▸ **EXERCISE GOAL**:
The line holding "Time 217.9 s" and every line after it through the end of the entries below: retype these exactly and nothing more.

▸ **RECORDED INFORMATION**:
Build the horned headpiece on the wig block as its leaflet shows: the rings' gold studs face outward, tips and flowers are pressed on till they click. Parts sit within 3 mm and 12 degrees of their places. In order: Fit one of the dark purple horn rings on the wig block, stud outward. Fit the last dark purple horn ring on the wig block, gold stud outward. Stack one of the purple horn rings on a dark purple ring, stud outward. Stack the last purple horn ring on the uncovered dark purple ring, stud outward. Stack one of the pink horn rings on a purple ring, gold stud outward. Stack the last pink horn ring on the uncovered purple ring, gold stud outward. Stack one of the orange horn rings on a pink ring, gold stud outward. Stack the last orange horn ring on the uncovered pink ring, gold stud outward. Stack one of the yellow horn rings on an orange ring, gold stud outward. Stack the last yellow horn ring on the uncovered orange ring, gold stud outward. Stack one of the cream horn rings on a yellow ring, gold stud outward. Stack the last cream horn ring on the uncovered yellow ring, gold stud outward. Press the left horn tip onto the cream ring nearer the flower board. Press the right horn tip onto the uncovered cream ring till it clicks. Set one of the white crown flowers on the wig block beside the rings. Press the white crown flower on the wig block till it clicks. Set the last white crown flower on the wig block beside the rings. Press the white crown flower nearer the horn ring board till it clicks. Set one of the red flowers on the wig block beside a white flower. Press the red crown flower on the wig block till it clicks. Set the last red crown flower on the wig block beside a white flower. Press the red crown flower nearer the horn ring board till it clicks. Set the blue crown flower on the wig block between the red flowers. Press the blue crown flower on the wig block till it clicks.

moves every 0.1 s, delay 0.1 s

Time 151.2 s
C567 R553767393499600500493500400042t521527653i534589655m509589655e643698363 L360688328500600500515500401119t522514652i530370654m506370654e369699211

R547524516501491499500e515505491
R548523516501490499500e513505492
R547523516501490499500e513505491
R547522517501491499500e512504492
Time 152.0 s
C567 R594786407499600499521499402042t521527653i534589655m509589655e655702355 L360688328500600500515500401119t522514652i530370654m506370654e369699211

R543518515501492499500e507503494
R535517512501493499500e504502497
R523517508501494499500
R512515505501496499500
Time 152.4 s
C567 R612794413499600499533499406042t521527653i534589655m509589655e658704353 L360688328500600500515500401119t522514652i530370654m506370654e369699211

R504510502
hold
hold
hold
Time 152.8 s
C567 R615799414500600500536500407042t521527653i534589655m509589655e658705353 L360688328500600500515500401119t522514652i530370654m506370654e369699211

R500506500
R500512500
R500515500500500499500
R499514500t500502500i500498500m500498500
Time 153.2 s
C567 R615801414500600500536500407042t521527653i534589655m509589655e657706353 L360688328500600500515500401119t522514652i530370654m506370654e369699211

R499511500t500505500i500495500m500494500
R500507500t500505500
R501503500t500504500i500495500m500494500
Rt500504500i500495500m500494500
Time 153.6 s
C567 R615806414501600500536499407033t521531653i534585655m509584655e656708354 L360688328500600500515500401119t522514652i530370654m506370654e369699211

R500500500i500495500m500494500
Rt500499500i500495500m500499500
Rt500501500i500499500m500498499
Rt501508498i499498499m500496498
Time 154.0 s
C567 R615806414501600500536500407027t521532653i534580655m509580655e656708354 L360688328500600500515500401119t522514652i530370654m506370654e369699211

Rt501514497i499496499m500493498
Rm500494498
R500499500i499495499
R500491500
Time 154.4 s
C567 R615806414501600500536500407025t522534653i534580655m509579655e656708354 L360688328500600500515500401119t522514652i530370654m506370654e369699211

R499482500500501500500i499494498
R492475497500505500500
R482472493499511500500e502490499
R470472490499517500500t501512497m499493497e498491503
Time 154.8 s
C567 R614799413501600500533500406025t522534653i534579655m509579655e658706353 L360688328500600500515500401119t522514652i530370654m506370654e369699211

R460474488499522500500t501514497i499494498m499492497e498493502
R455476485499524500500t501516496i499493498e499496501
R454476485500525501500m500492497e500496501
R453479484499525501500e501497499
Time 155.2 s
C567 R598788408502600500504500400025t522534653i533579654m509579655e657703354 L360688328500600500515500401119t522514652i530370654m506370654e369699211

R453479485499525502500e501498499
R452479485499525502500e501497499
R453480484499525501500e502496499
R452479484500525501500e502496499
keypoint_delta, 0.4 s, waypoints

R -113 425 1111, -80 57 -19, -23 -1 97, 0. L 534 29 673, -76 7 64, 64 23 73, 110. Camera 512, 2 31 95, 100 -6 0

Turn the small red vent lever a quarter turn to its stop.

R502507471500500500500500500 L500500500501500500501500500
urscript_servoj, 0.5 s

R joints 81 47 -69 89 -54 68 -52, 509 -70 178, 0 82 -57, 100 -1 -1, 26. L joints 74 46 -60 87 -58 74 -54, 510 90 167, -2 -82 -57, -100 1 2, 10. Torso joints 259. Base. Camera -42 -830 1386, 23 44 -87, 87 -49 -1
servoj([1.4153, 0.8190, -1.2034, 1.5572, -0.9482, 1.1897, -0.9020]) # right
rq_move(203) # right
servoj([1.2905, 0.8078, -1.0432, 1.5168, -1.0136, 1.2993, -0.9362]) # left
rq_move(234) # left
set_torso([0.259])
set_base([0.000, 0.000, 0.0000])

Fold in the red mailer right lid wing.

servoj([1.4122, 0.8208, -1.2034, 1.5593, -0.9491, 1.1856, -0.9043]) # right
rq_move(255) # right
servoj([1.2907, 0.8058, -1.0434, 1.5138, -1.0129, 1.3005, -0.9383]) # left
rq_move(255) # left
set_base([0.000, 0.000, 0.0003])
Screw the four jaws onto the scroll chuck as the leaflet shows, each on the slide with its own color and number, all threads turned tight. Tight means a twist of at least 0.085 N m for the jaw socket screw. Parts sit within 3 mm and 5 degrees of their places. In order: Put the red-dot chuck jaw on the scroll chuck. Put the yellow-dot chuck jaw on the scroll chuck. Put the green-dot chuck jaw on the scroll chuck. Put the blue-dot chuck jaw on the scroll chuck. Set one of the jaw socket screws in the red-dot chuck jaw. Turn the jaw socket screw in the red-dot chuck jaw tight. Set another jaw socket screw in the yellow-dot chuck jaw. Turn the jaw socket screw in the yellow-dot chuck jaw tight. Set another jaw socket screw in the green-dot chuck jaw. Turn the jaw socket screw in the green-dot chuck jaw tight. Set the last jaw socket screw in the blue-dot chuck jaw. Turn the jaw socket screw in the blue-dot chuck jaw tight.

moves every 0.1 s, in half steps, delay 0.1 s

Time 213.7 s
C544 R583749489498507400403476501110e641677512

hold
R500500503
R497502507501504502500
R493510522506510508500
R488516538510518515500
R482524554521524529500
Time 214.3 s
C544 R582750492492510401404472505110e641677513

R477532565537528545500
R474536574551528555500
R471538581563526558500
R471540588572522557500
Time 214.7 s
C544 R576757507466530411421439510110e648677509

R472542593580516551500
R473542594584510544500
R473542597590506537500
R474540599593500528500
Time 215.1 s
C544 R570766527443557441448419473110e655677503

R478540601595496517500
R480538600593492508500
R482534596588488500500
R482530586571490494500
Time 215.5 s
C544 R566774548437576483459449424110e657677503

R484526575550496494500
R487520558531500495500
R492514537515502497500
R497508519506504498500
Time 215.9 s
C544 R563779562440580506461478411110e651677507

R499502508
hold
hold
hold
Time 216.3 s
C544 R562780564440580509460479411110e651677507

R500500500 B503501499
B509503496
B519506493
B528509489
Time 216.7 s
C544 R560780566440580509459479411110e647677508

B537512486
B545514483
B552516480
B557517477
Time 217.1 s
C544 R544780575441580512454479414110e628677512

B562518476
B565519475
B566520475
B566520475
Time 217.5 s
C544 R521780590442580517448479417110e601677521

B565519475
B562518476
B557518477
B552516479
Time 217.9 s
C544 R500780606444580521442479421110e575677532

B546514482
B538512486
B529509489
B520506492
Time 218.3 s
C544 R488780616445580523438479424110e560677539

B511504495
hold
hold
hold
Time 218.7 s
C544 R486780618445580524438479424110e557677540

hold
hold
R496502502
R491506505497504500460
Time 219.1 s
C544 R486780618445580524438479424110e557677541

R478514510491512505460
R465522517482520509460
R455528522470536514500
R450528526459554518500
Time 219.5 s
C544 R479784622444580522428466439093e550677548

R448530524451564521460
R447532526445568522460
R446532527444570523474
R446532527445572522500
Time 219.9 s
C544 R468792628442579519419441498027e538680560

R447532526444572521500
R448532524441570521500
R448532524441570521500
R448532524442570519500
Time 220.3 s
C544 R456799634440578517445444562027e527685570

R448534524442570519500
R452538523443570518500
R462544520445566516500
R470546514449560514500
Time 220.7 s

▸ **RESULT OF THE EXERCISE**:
Time 217.9 s
C544 R500780606444580521442479421110e575677532

B546514482
B538512486
B529509489
B520506492
Time 218.3 s
C544 R488780616445580523438479424110e560677539

B511504495
hold
hold
hold
Time 218.7 s
C544 R486780618445580524438479424110e557677540

hold
hold
R496502502
R491506505497504500460
Time 219.1 s
C544 R486780618445580524438479424110e557677541

R478514510491512505460
R465522517482520509460
R455528522470536514500
R450528526459554518500
Time 219.5 s
C544 R479784622444580522428466439093e550677548

R448530524451564521460
R447532526445568522460
R446532527444570523474
R446532527445572522500
Time 219.9 s
C544 R468792628442579519419441498027e538680560

R447532526444572521500
R448532524441570521500
R448532524441570521500
R448532524442570519500
Time 220.3 s
C544 R456799634440578517445444562027e527685570

R448534524442570519500
R452538523443570518500
R462544520445566516500
R470546514449560514500
Time 220.7 s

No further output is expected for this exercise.